I'm looking into moving data from and OLTP to an OLAP to help speed up analytics. I've been researching my current question for 2 days now and have not found a definitive answer anywhere. Currently I have a highly normalized relational schema and I'm having trouble figuring out how to retain hierarchical data when converting the into the fact tables and dimension tables of a star schema. Is there a way to make fact tables completely granular and normalized while maintaining the values of the parent and child tables taken from a relational schema? I'm not sure if I asked that correctly, so here is an example: I'm recording data from fishing trips. I have to record data from the trip and the catch so I store that data into two main tables (below in simplified versions):
Trip(tripid, date, gear quantity, hours fished, participants)

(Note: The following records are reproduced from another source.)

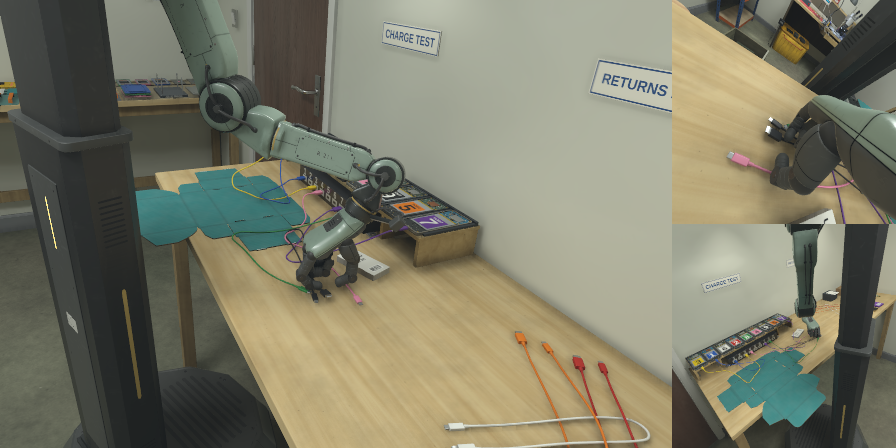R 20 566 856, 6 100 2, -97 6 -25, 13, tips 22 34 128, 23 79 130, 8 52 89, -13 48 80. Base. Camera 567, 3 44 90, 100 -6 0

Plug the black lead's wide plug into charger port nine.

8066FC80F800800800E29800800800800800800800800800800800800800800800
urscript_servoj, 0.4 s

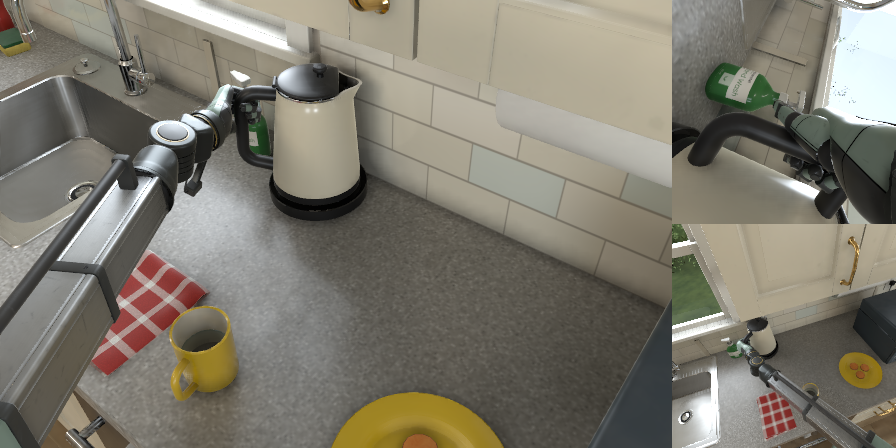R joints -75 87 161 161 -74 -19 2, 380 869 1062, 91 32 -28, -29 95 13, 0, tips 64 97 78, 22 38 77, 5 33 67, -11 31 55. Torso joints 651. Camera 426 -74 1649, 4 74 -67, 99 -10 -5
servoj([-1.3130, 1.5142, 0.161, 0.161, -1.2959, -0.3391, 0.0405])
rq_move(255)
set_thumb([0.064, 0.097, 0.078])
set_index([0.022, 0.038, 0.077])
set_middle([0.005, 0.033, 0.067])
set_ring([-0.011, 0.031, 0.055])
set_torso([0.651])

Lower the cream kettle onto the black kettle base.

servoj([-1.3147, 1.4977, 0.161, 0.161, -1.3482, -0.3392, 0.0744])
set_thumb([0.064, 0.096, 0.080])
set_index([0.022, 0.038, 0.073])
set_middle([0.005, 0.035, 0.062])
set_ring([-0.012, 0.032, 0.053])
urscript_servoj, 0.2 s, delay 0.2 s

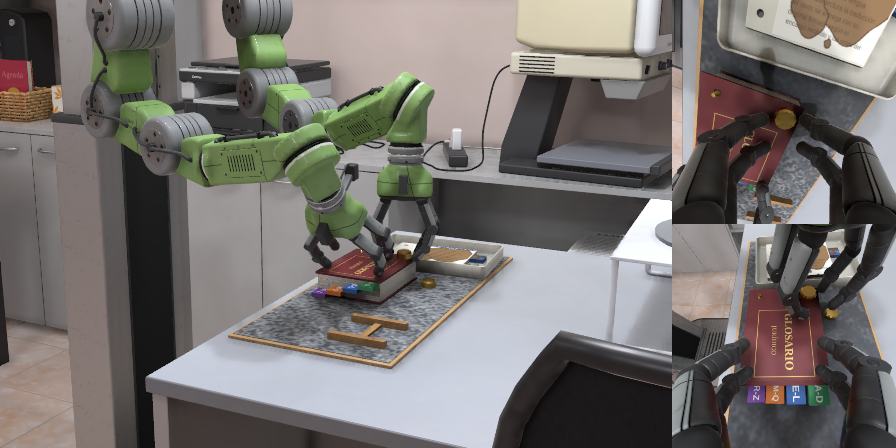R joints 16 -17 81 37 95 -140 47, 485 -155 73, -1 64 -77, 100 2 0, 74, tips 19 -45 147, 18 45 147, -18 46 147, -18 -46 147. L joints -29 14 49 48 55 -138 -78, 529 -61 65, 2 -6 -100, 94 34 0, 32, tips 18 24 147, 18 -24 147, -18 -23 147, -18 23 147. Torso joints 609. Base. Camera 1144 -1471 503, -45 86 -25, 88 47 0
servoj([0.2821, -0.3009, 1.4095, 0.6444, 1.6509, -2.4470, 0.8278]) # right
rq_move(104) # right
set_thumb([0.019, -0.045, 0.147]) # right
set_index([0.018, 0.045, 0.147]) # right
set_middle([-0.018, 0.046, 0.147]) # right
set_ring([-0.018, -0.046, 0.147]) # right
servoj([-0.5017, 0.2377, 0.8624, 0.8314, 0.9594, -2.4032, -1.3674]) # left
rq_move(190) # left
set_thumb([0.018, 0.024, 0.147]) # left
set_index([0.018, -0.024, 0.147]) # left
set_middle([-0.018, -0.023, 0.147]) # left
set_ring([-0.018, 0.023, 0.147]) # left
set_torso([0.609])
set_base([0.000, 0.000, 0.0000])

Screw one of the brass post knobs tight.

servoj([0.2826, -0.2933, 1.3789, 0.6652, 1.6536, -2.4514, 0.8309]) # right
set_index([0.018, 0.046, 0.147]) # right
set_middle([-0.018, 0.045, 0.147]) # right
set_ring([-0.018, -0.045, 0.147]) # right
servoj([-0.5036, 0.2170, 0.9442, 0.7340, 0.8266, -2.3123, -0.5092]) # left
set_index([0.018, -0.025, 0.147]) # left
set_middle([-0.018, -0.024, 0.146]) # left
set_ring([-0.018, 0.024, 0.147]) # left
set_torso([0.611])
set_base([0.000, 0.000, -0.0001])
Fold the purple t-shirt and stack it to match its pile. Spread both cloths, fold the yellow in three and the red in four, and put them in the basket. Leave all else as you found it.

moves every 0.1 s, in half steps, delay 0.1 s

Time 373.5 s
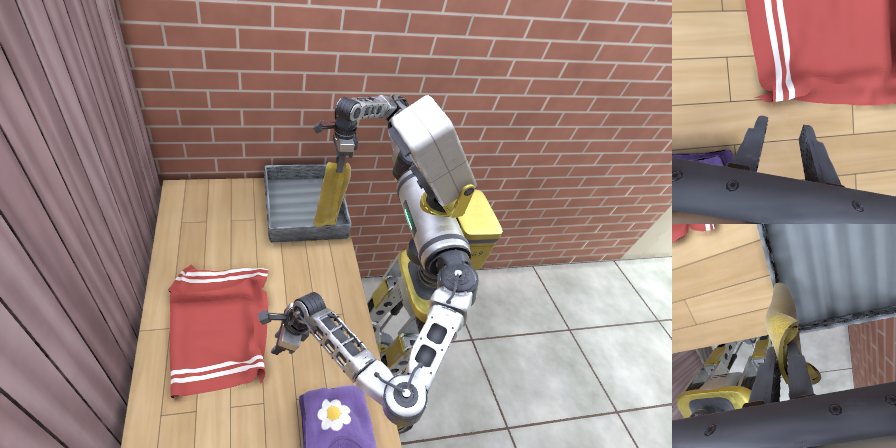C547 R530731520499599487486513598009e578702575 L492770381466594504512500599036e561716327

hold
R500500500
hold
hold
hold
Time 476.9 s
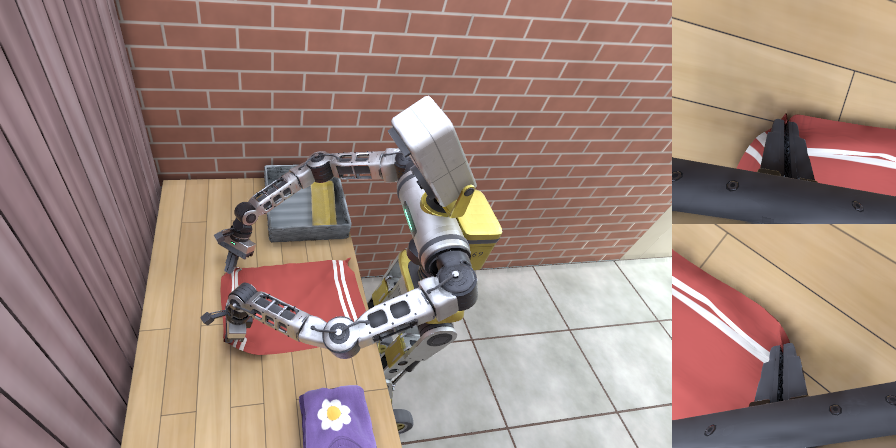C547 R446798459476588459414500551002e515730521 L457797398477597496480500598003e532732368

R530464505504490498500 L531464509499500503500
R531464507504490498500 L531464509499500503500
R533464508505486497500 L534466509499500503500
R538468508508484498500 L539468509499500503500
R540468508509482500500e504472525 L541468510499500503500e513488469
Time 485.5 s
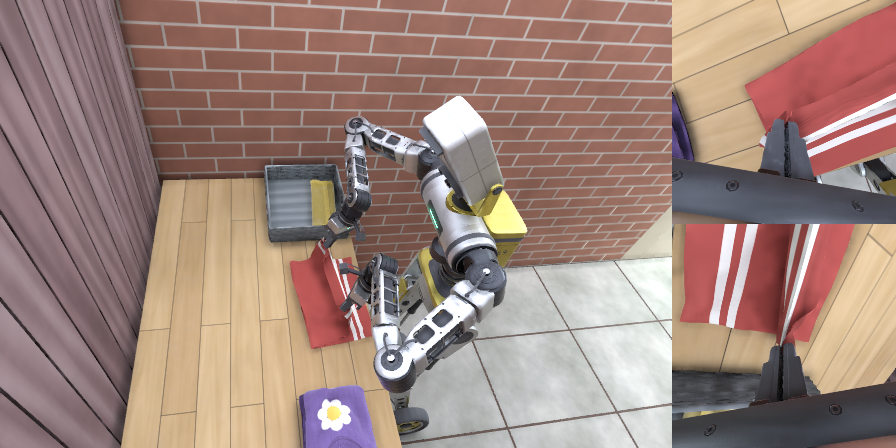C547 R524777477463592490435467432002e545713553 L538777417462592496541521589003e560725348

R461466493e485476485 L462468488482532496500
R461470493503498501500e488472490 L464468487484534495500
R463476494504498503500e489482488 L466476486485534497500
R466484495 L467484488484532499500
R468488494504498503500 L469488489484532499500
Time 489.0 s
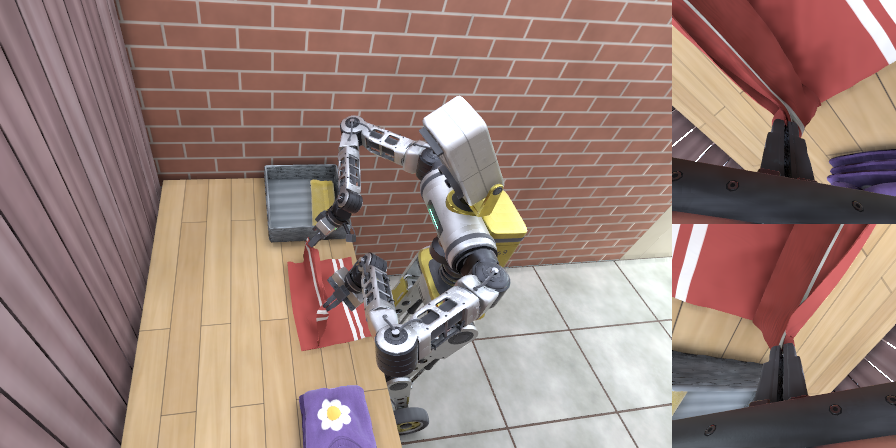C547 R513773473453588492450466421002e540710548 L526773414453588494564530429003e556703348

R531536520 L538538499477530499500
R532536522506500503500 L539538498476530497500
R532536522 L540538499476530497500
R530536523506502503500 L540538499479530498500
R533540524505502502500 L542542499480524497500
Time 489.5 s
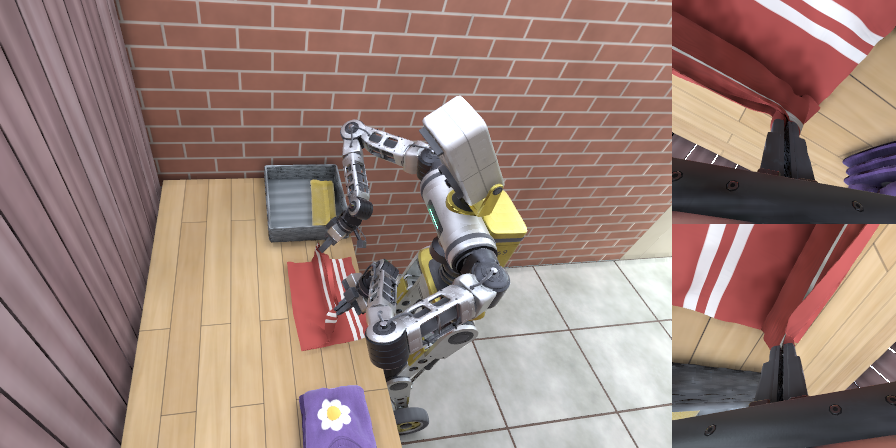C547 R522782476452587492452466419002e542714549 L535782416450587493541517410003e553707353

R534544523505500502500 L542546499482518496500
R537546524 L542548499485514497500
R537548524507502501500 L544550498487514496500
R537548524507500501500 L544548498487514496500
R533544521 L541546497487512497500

Catch(tripid, species, disposition, count)
How would I create a fact table with this and retain the gear quantity, hours fished, participants, and species counts all while keeping the fact table normalized? The only way I can think of making the fact table would be the following:
Fact(date, species, disposition, gear quantity, hours fished, participants, count)
With the date, species, and disposition being FKs to the dimension tables, and the rest of the columns being quantifiable values. However, this would be completely denormalized. Is this an appropriate way of doing this, or is there another way to keep the relation between the parent and child tables with quantifiable values and have this in a star schema?